国民のくらし重視の特殊法人改革を
−政府与党の「特殊法人改革」合意にあたっての談話−
 政府・与党は、11月26日、特殊法人改革にかかわって、「先行7法人の改革の方向性」について合意し、本日(27日)の特殊法人等改革推進本部で「基本方針」として決定された。政府は、残り156の特殊法人等の「整理合理化計画」の検討をすすめ、12月中旬に、公務員制度改革などとともに、閣議決定することをねらっている。

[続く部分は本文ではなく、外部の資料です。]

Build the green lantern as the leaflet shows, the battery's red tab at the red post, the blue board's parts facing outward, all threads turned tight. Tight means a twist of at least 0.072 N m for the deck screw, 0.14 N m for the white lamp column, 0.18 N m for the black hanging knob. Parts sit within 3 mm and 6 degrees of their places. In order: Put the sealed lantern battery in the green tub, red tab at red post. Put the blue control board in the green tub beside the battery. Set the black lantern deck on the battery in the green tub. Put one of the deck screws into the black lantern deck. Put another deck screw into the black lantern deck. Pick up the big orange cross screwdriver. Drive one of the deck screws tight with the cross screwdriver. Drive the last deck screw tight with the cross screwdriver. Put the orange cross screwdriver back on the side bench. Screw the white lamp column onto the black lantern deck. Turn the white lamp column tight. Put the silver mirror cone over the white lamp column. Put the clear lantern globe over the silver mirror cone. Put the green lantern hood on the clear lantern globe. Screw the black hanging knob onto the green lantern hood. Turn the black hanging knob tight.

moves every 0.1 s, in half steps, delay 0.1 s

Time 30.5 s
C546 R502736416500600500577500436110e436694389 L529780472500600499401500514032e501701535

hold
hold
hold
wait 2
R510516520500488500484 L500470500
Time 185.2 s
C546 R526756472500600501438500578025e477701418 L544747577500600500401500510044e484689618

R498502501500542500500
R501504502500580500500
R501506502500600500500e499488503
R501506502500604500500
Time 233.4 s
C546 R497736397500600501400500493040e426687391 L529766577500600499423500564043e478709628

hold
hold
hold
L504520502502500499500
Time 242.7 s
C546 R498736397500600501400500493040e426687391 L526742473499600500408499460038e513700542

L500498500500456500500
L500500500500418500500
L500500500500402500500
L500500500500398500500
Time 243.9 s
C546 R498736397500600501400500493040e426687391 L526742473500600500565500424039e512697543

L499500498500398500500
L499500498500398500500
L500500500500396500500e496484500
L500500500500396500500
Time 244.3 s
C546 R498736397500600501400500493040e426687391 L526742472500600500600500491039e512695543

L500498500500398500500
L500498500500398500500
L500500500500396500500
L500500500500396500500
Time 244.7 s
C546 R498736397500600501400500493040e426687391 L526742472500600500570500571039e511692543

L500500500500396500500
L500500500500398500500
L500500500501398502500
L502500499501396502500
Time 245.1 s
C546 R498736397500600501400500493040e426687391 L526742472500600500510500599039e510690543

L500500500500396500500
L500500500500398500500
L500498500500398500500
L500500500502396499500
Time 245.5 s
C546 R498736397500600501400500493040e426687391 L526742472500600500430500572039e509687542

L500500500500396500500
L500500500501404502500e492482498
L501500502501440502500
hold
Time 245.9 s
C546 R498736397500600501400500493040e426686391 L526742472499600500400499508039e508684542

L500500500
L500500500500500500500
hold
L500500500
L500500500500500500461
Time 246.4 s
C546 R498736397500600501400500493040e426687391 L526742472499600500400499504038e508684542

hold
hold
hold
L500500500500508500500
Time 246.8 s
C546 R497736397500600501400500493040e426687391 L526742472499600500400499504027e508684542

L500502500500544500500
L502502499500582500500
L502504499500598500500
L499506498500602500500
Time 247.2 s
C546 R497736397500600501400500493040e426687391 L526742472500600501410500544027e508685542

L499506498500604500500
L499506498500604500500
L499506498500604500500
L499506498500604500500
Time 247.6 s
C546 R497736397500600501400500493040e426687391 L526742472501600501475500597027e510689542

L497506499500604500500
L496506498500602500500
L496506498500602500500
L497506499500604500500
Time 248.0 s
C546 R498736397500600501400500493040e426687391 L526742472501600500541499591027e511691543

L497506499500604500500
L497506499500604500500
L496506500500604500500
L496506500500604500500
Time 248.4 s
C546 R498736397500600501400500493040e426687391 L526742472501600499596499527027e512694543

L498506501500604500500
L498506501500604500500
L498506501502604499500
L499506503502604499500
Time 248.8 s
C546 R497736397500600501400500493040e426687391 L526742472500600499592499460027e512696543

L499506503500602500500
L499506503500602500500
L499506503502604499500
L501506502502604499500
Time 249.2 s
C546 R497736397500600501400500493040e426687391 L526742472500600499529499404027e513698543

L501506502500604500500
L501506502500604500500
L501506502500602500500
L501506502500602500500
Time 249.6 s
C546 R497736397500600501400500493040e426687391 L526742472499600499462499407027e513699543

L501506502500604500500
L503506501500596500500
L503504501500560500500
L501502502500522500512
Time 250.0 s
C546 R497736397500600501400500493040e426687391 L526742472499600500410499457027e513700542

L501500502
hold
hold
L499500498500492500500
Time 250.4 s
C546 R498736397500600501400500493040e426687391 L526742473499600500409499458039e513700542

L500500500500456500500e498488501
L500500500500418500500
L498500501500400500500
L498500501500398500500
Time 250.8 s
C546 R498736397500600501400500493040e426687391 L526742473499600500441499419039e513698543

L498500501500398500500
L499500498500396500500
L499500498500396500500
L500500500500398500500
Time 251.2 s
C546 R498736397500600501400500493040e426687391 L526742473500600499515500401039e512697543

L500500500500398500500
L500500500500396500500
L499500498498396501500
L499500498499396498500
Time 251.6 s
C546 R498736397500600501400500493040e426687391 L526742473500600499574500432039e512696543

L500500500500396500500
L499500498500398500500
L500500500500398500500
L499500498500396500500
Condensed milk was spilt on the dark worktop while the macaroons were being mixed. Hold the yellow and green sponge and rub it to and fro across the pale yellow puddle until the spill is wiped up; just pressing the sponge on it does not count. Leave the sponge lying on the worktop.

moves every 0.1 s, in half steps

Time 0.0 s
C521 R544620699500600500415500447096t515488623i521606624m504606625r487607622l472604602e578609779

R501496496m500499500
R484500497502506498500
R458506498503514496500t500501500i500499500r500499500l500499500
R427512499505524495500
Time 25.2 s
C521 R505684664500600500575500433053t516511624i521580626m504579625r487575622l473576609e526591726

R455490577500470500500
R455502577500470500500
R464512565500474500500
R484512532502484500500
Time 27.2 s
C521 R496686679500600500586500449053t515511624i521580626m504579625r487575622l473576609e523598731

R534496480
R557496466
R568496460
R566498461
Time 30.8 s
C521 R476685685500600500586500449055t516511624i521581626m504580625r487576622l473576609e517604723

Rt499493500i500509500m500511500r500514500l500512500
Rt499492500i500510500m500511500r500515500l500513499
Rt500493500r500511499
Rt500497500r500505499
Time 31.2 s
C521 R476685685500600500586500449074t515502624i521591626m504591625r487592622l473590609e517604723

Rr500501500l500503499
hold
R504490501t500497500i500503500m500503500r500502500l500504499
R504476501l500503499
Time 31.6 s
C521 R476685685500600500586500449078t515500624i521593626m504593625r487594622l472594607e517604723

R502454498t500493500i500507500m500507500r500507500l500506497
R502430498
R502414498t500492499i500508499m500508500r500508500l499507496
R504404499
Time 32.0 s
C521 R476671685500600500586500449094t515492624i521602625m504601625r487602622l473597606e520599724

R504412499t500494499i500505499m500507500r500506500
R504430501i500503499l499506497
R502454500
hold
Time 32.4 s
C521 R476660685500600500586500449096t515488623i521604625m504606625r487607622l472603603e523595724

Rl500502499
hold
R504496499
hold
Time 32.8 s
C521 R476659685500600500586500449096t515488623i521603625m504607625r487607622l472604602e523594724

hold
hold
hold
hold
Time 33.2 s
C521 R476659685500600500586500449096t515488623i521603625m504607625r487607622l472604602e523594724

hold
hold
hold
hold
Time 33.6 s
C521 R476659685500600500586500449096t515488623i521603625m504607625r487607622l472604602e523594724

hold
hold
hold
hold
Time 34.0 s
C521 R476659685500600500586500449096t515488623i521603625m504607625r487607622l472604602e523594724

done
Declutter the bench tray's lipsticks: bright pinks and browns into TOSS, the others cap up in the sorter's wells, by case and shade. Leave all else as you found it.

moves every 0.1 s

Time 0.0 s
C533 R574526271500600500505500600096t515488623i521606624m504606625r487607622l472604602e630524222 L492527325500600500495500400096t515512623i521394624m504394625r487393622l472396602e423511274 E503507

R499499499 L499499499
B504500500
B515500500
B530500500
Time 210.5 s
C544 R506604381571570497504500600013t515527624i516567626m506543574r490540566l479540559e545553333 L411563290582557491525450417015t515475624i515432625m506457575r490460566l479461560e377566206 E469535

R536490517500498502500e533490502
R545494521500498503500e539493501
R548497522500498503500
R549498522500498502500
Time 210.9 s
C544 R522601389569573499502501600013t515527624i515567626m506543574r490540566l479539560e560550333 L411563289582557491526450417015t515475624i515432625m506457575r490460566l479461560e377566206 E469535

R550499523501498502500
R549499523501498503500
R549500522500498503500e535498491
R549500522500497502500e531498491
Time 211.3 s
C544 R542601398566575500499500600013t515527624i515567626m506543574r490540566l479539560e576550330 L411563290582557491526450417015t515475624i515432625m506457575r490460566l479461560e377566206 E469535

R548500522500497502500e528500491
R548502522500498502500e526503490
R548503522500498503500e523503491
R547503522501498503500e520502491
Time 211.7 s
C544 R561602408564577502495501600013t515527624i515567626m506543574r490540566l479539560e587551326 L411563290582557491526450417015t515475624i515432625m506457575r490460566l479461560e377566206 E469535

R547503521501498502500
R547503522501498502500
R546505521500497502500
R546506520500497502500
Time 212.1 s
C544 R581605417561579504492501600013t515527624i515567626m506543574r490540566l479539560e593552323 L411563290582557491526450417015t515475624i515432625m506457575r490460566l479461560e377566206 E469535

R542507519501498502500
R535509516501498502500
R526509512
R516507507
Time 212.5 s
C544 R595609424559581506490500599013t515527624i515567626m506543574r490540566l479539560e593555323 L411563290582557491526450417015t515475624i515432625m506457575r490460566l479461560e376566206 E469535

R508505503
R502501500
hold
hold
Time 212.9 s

 合意内容は、日本道路公団など4公団について民営化するとしつつ、焦点となっていた高速道路「未完成区間2400キロ」の建設を容認し、借金の償還期間を50年とすることや、一般予算を投入する国直轄方式での建設を打ちだしている。また、3兆8千億円にのぼる本四連絡橋公団の負債を国鉄同様に国民負担とする内容となっている。住宅金融公庫の廃止にかかわって、個人住宅への融資の保障もないままに民間金融機関まかせとし、都市基盤整備公団廃止では、公共住宅の建設にかかわる国の責任をなげすてる一方で、都市再生名目での開発法人の新設をおこなうなど、国民生活の実態を顧みないものとなっている。さらに、石油公団の廃止、民営化では、融資事業を「類似法人に統合」して移しかえるる「看板の付け替え」と同時に、税金による「国産石油メジャー会社」育成の思惑を露骨に示している。総じて、大企業の食い物にするための特殊法人改革と言わざるをえない。

 もともと、特殊法人改革は、国民の資産である郵便貯金や年金積立金を財源とする野放図な公共投資を抑制し、官僚の天下り先として利権化している状況の是正がめざされたはずであった。しかし、合意内容は、公務員制度改革など他の改革と同様に、本来の改革目的は全く手つかずのまま、利権の温存の改革となっている。また、住宅金融公庫の廃止などとかかわって、残すこととされる業務は独立行政法人設立して行わせることことが検討され、その関連で、独立行政法人への国からの補助金支出を可能とする独法通則法の「改正」まで準備されようとしていることも問題である。本末転倒ともいえる論議であり、独立行政法人制度をさらにゆがめる危険性さえもっている。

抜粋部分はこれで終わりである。